Capsule endoscopy is often used to investigate small bowel Crohn's disease (CD).
Dr Ariella Bar-Gil Shitrit and colleagues from Israel prospectively assessed the value of fecal calprotectin and lactoferrin to predict capsule endoscopy findings.
The team included 68 consecutive patients that were referred for capsule endoscopy.
Stool samples for calprotectin and lactoferrin and blood samples were collected for relevant parameters.
Correlation between fecal markers and capsule endoscopy findings was assessed, and receiver operating characteristic curves were built to determine the predictive values of fecal markers for the diagnosis of CD.
The team reported that fecal calprotectin data was available for all the patients and lactoferrin data for 38.
|A fecal calprotectin concentration of 95 mg/kg had a sensitivity of 77%|
|Scandanavian Journal of Gastroenterology|
The team found capsule endoscopy findings compatible with CD in 33% of patients, and 67% were negative for CD.
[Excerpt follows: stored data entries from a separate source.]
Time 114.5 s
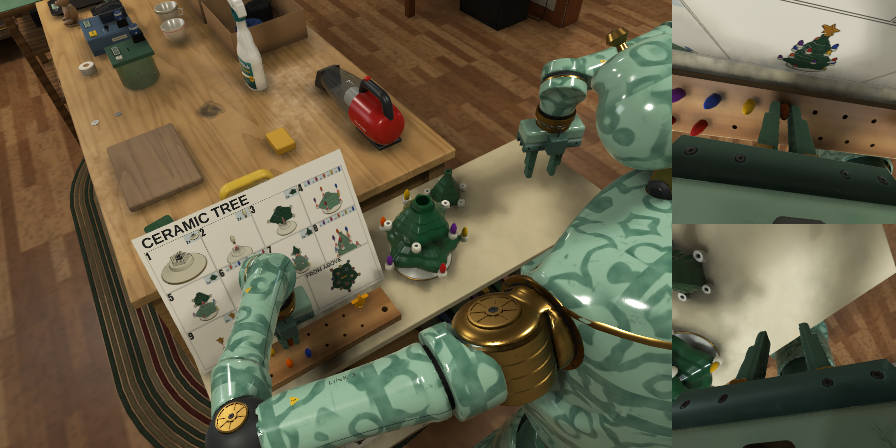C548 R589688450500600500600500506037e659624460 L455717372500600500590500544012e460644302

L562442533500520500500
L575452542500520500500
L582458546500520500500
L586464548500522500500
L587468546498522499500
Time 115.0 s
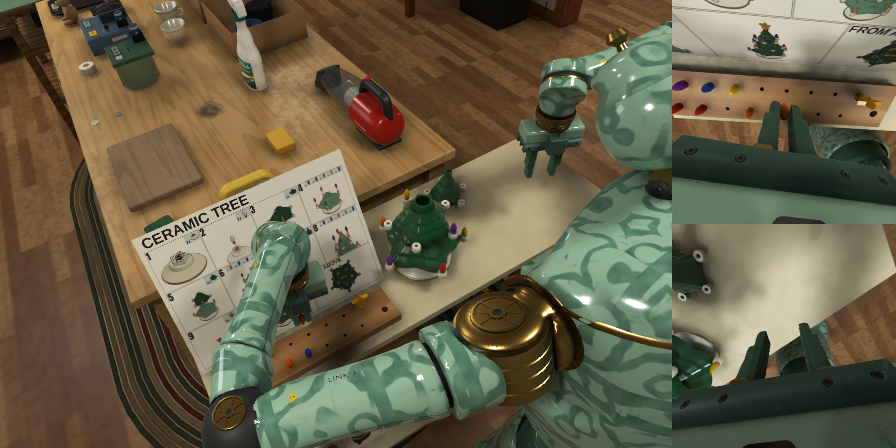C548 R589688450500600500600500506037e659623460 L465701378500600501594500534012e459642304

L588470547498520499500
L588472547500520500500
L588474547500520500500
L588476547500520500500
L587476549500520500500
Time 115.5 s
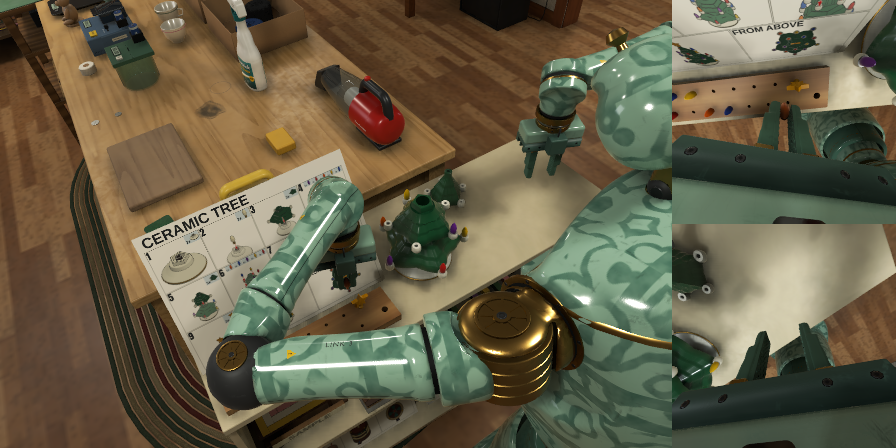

The average age of the CD group was 34 compared to 46 in the non-CD group.
The researchers observed that median calprotectin and lactoferrin in the CD group, and in the control group were 169 mg/kg vs. 40, and 6.6 mg/kg vs. 1, respectively.
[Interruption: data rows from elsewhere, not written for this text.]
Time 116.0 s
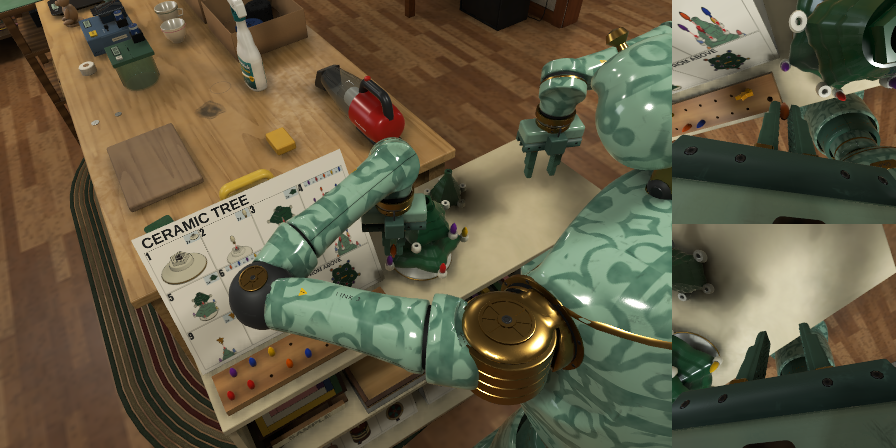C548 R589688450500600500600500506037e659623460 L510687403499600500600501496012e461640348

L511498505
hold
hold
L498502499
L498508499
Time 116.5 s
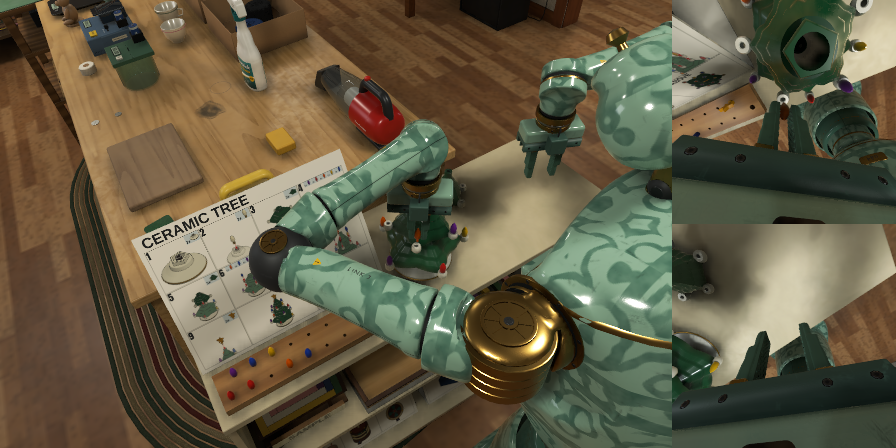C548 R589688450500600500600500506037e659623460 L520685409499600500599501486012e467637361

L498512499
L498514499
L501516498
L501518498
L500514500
The team observed that the area under the ROC curve was 0.8 for calprotectin, and 0.7 for lactoferrin.
A fecal calprotectin concentration of 95 mg/kg, and fecal lactoferrin of 1.05 mg/kg had a sensitivity, specificity, positive predictive value and negative predictive value of 77% and 73%, 60% and 65%, 50% and 50%, and 84% and 84% in predicting capsule endoscopy findings compatible with CD.
Dr Bar-Gil Shitrit's team concludes, "Fecal markers are simple and noninvasive surrogates for predicting capsule endoscopy findings compatible with CD."
"Fecal markers can help determine which patients should be referred for capsule endoscopy."